Blepharomastix irroratalis

Scientific classification
- Kingdom: Animalia
- Phylum: Arthropoda
- Clade: Pancrustacea
- Class: Insecta
- Order: Lepidoptera
- Family: Crambidae
- Genus: Blepharomastix
- Species: B. irroratalis
- Binomial name: Blepharomastix irroratalis (Hampson, 1907)
- Synonyms: Stenia irroratalis Hampson, 1907;

= Blepharomastix irroratalis =

- Authority: (Hampson, 1907)
- Synonyms: Stenia irroratalis Hampson, 1907

Species of moth

Blepharomastix irroratalis is a species of moth in the family Crambidae.
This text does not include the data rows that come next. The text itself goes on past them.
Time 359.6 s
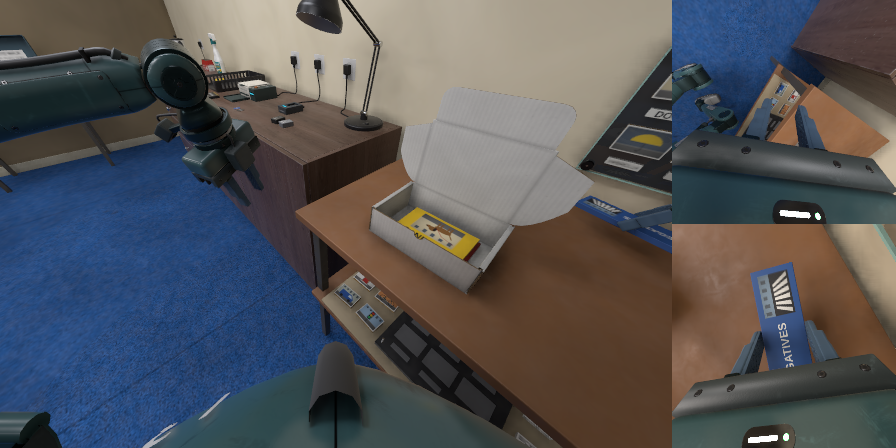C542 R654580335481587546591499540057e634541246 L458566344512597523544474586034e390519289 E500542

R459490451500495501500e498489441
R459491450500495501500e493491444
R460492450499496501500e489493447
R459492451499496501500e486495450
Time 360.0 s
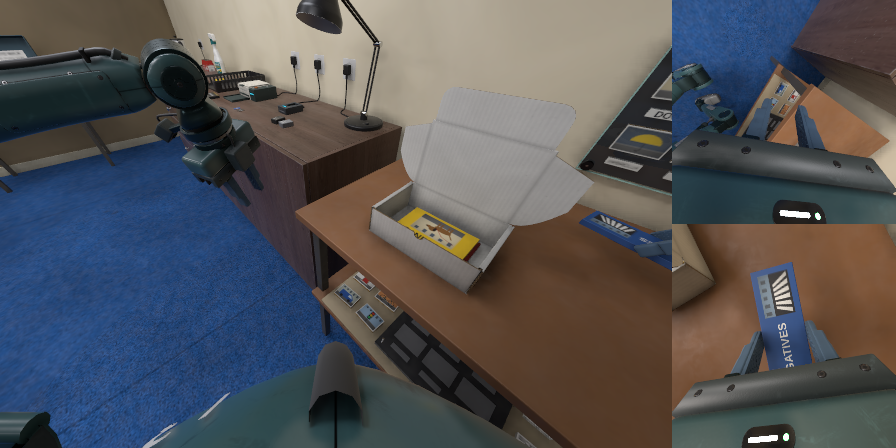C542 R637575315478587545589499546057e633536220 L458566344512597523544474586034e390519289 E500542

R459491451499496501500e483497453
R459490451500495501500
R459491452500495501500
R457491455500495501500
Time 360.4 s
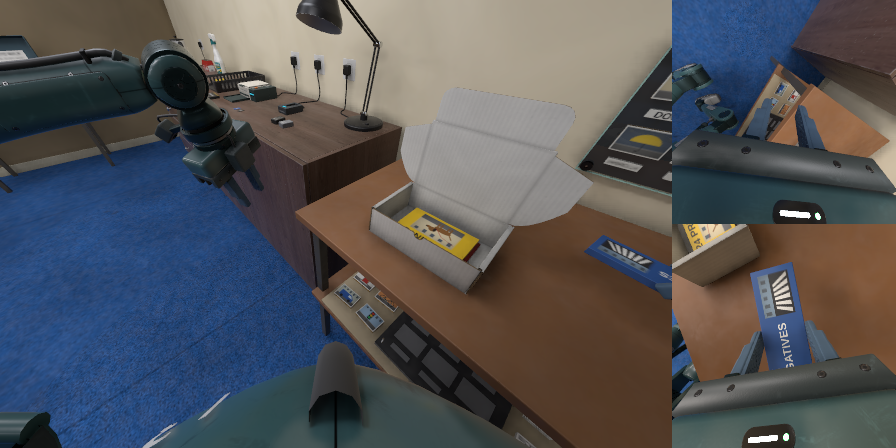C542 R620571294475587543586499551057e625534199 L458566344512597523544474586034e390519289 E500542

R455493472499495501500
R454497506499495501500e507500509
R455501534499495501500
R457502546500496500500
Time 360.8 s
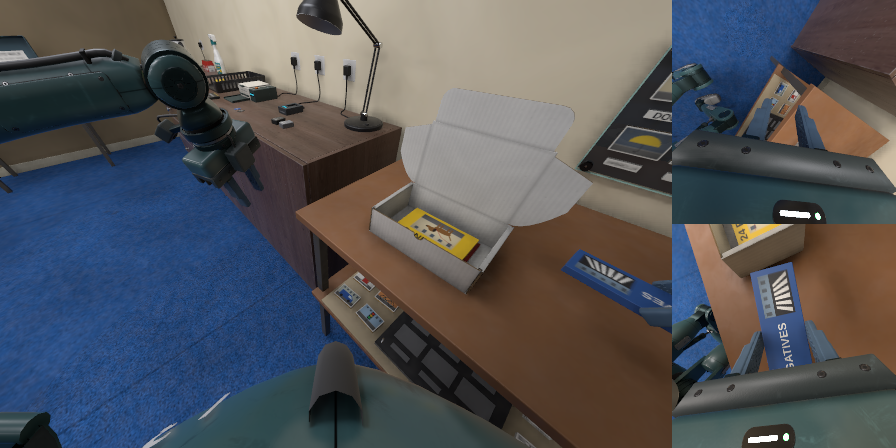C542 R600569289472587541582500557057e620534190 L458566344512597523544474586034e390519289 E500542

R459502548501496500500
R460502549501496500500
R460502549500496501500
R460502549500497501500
It was described by George Hampson in 1907. It is found in Guatemala.

== Description ==
The forewings are whitish, tinged and irrorated (speckled) with yellow brown, the costal area and terminal area suffused with brown. There are traces of a dark antemedial line and there is a slight dark discoidal lunule, as well as a faint, dark, postmedial, minutely waved line. There is a terminal series of slight dark points. The hindwings are tinged with ochreous and there is a faint dark discoidal lunule, as well as traces of a postmedial line and some slight dark points on the termen towards the apex.